Piper loves to read and reads all of her books on a daily basis. She is learning how to clean up after herself and throw things in the trash, whether it's trash or not. She enjoys unloading the dishwasher and moving the clothes from the washer to the dryer.
One of her favorite things to do is play outside. She loves running around and having fun! Just like a toddler (gasp!) should.
Piper's favorite food is anything that is in Mommy and Daddy's hands, even if it's the same thing on her plate.
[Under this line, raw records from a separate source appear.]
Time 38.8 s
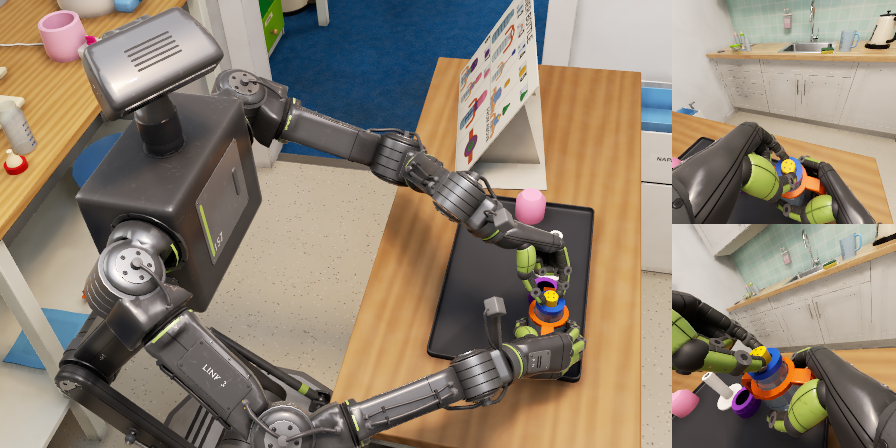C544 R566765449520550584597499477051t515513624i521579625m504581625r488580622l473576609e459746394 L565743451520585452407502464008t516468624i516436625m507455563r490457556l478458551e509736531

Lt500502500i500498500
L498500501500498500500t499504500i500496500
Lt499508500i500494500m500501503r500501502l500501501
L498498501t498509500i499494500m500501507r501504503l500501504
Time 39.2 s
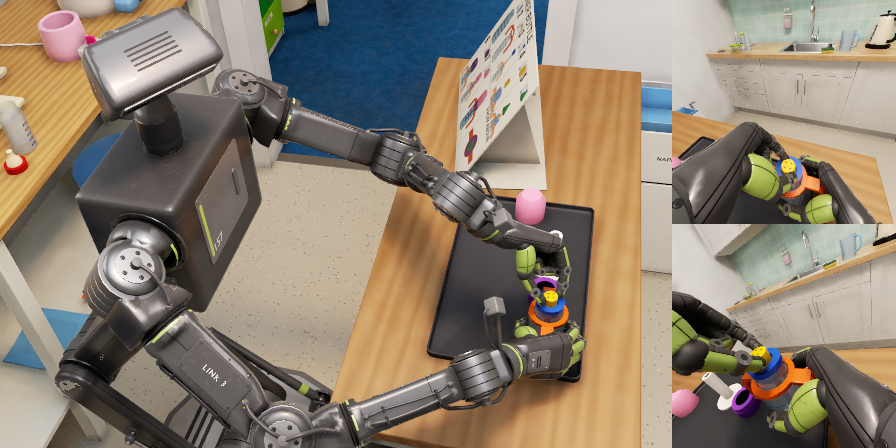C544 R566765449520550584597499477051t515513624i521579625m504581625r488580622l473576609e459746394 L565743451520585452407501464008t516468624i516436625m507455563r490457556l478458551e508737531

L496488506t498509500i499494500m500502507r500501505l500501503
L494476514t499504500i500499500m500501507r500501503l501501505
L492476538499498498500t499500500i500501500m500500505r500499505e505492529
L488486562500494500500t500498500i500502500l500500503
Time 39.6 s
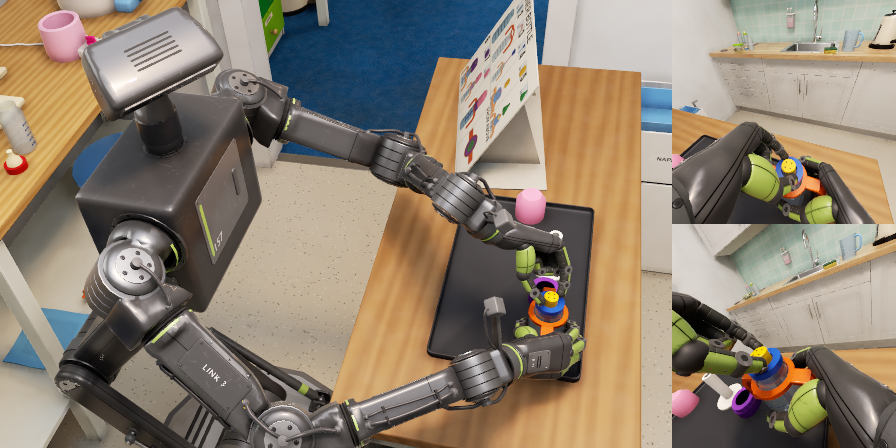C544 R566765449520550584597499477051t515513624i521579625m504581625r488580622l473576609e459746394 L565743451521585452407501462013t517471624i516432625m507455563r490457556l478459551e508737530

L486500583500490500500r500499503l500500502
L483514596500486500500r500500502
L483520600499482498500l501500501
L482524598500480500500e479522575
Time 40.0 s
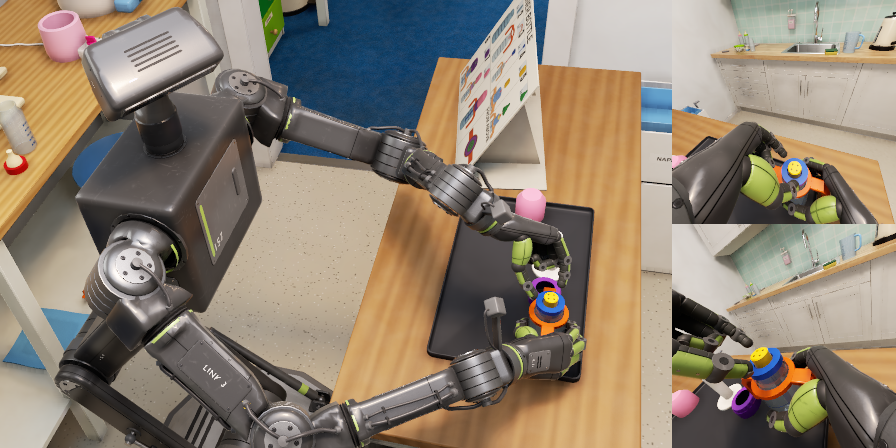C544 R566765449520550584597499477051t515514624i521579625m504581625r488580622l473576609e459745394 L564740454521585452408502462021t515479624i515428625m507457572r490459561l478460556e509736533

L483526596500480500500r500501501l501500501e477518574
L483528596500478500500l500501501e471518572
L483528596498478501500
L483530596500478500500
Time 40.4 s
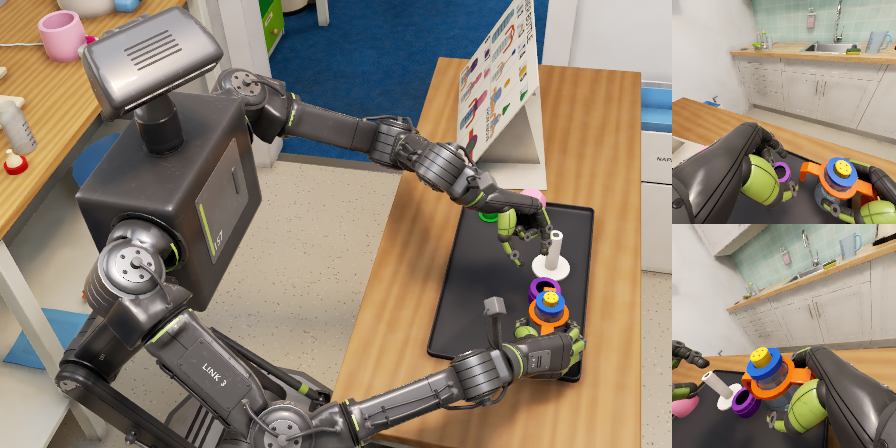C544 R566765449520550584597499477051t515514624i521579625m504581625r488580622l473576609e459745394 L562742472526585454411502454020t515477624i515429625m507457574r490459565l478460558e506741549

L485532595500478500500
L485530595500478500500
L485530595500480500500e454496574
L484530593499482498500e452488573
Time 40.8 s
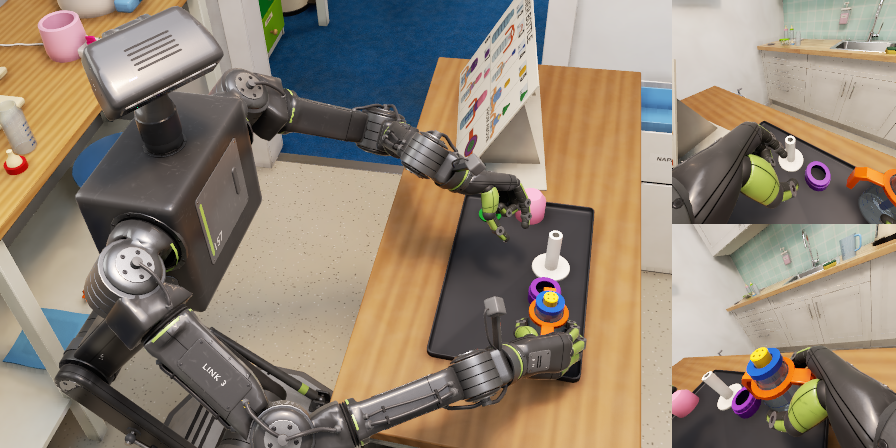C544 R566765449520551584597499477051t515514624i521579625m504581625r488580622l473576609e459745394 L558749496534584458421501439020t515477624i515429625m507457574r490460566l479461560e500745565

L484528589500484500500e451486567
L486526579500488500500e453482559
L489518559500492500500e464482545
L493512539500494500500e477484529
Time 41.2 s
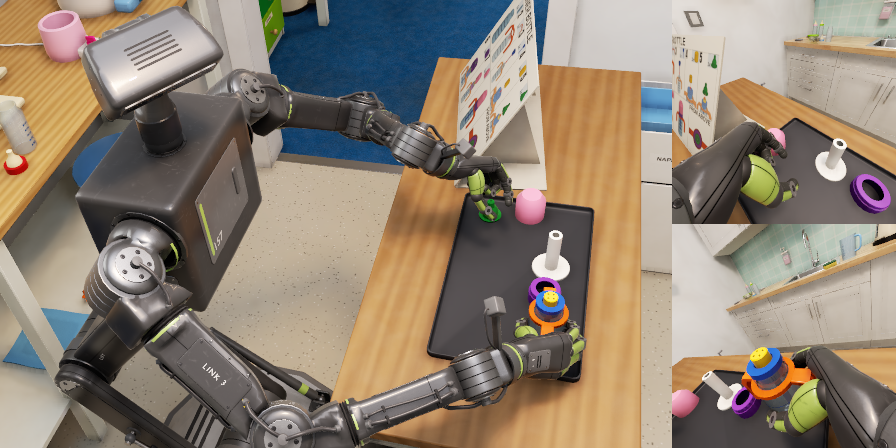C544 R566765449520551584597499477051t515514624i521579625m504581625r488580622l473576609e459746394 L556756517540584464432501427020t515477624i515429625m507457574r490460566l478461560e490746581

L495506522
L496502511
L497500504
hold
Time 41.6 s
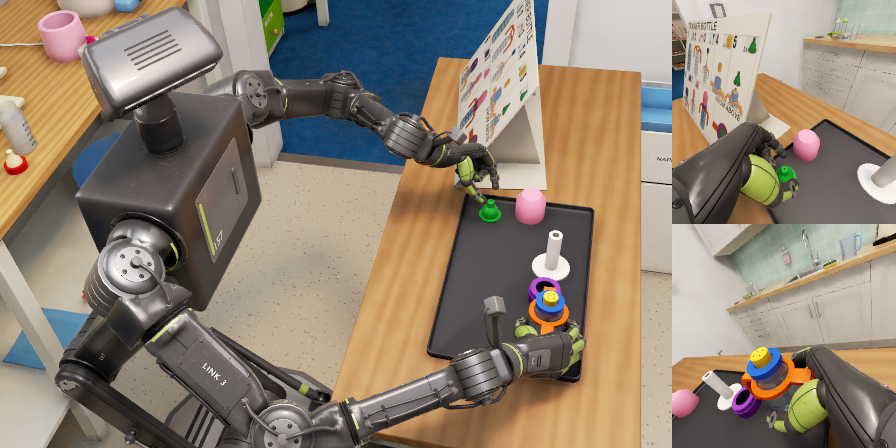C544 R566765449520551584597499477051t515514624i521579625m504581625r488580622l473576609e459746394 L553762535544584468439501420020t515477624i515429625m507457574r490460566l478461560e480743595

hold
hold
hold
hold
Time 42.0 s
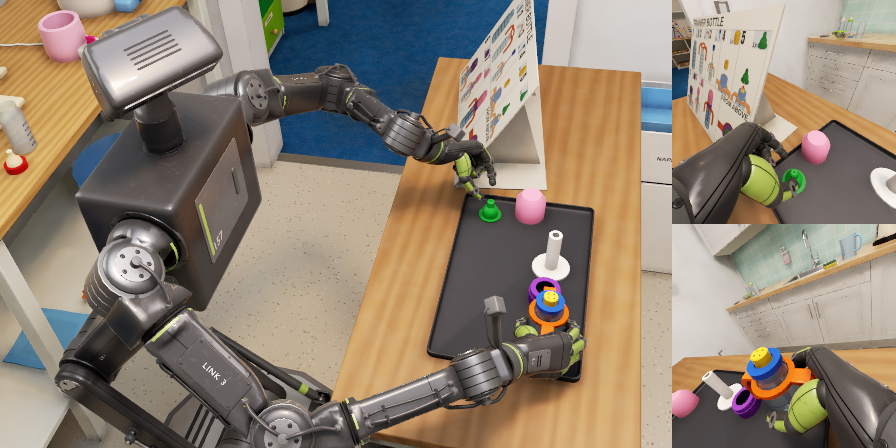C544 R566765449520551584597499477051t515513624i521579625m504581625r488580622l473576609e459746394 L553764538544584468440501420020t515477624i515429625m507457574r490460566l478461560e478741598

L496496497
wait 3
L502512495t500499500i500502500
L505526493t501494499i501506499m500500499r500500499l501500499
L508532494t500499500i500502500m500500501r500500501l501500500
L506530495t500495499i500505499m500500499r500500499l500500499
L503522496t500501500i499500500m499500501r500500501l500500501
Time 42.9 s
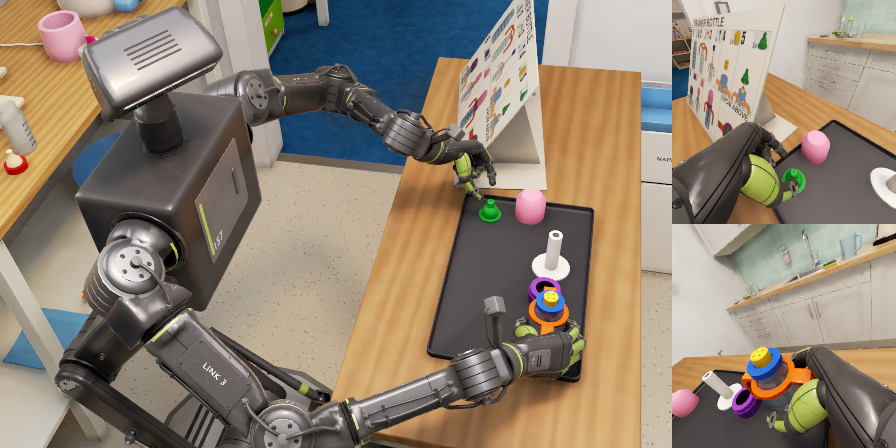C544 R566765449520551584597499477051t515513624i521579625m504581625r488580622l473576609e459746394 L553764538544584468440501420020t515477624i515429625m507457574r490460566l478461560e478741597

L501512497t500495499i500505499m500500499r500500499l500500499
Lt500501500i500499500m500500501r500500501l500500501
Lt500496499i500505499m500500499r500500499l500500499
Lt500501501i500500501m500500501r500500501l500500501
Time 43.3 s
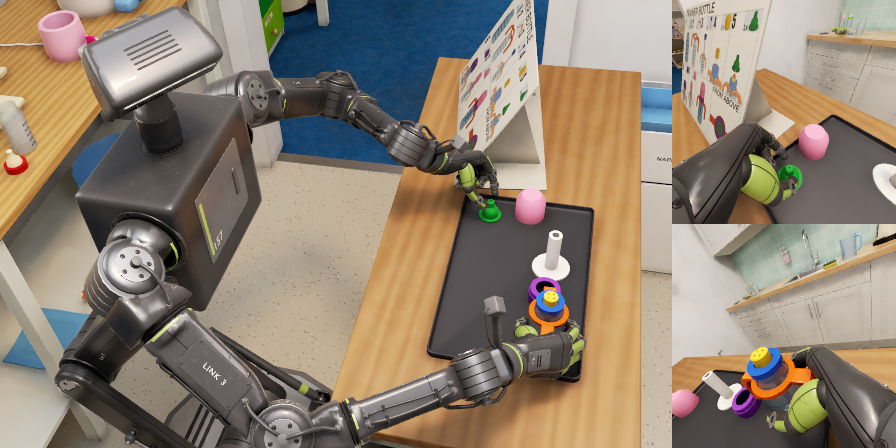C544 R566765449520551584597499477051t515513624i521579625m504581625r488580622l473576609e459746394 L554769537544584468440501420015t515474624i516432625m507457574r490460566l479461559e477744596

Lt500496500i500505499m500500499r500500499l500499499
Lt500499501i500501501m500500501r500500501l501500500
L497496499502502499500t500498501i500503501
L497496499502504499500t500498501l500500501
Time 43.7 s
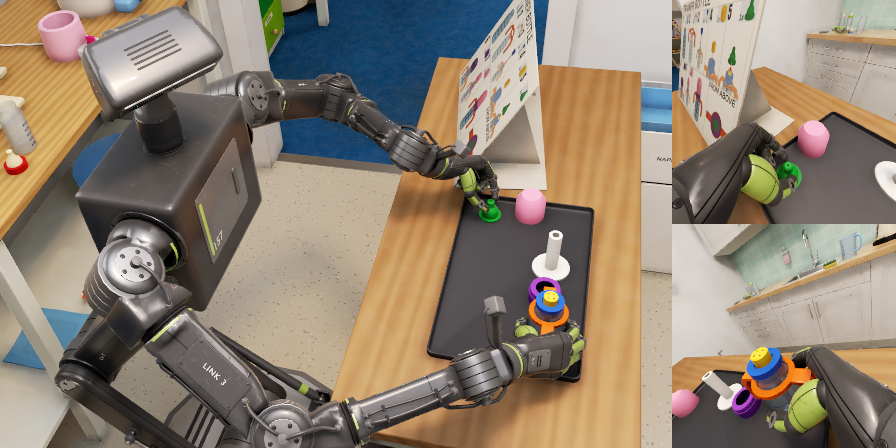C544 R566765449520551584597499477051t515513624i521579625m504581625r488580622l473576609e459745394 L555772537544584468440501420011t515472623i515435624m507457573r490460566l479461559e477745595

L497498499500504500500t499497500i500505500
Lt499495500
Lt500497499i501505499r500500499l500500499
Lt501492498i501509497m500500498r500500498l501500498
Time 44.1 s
We recently discarded her high chair and she now sits at the table in a booster seat.
She continues to sing and dance, her favorite songs are the Itsy Bitsy Spider, If You're Happy and You Know It and Head Shoulders Knees and Toes. We sing these on repeat in our car.
Piper loves to do her makeup and puts it on any chance she gets. She also loves to brush her teeth and gets really excited when she "blinds" Mommy with how white they are after brushing.
Piper talks a lot! She especially loves taking anything that resembles a phone and talking on it while walking around with her "purse" (aka her basket from Easter). Most of what she says is still babbles, but she does have a lot of single words, we just haven't formed them to make phrases yet.
She says multiple animal noises, Jesus, hi, bye, more, please, eat, yes, no, Mom, Dad, cheese, ear, eye, Ban (for Banner), and more.
Piper has learned all the parts of her face, eyes, mouth, nose, teeth, and ears.
She is starting to understand what the potty is. She will sometimes go to the toilet and start to pull her pants down. We will then help her take her diaper off and sit her on the toilet, wipe and flush. She hasn't actually gone to the bathroom in the toilet yet, but we aren't worried about potty training right now, this is just good practice for her.
Piper starts nursery next Sunday and then Toddler Lab the Tuesday after that. Toddler Lab is a class on campus for toddlers 18mo. to 2 years old that is taught by students in the education and child development major as part of their required curriculum. I had the opportunity to teach it last semester and now Piper is going to be able to attend. We are so excited for the friends she will make and the things she will learn in both nursery and Lab, but I feel a little weird about turning over some of the responsibility of teaching to someone other than myself and my husband.
There is so much more I could tell you about our sweet little girl. She continues to be a light in trying times. She is the reason we work as hard as we do in school and with our business. She is everything to us and there has never been a more adored child in the history of the world. It astounds me that there was even a life to live before her.
These next 6 months promise to be filled with more laughter and learning. As sad as I am to see my little baby disappear, I am excited to see all the growing that will take place.